For some families that have children with developmental disabilities, there comes a time when they need to learn about setting up a special needs trust for their child. Will it be a lot of work for whomever is handling the parent’s estate? Not necessarily, but it’s a fair question. No one has ever asked their attorney for the most complicated estate plan possible! People would like to have things as simple as can be.
When you have decided to leave an inheritance for either your child, or anyone else with a disability, there are some realities that you must consider. These realities almost always lead to the same conclusion: a special needs trust is probably the right answer. Let’s look at a number of answers to the “can’t we keep it simple?” question.
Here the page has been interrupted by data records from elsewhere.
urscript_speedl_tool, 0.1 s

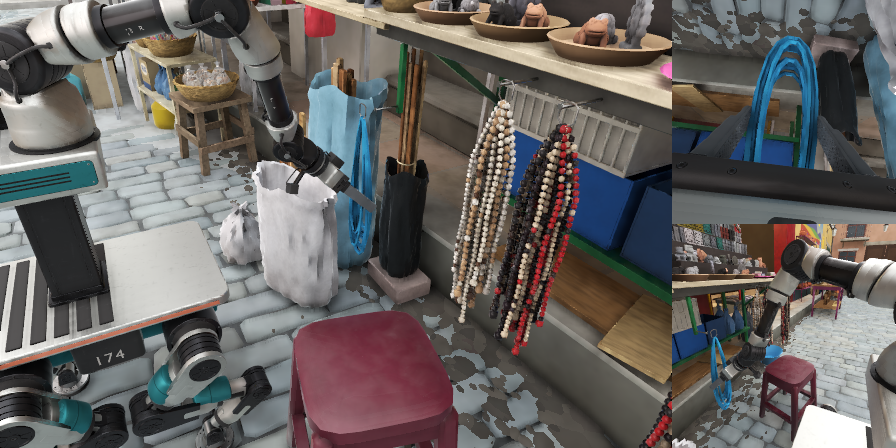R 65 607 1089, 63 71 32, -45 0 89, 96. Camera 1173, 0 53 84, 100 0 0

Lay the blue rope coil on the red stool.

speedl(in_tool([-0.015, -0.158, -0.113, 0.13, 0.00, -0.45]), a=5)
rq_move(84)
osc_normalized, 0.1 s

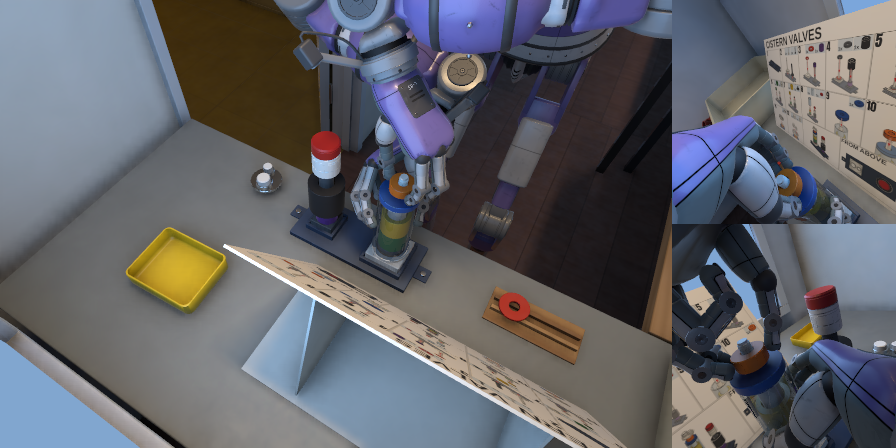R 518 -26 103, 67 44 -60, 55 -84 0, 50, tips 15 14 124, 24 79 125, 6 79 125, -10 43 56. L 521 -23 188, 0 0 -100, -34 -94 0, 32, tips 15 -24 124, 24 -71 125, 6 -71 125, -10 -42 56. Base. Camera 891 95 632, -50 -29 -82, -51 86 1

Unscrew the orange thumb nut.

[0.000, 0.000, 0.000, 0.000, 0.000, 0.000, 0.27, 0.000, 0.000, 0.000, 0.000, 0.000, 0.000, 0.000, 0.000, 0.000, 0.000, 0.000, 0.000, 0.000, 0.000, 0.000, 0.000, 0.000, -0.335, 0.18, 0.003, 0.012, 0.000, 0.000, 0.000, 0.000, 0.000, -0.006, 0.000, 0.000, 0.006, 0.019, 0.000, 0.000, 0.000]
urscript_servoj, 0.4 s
In many cases there’s going to be a trust, whether you set it up or not. If money is left outright to a person with special needs, someone is going to have to transfer that inheritance to a trust in order to allow them to continue to receive public benefits. The trust set-up after your death is called a “first-party or, “self-directed” trust, and the rules governing it will be more restrictive. There will also have to be a “pay-back” provision for state Medicaid benefits when your child dies – so you lose control over who receives the money you could have set aside. Even if no trust is set-up, there is the likelihood that your child will require the appointment of a guardian. The cost, loss of family control and interference by the legal system will consume a significant part of the inheritance you leave and frustrate those who are caring for your child. If you prepare a special needs trust now it sidesteps those limitations. The trust that you set-up should not be that complicated to manage. People often overestimate the difficulty of handling a trust. Yes, there are tax returns to file, and probably also accounting requirements. Neither of which is that complicated; neither is anywhere near as expensive as the likely costs of not creating a special needs trust. In any event, the trustee of your estate can hire experts to handle anything they find too difficult. There are lawyers, accountants care managers and even trust administrators who can handle the tough stuff. The costs of which can be paid out of the trust itself, so they will not be using their own money. True, they add a layer of expense, but they can actually help to improve the quality of life for both your trustee and child with the disability.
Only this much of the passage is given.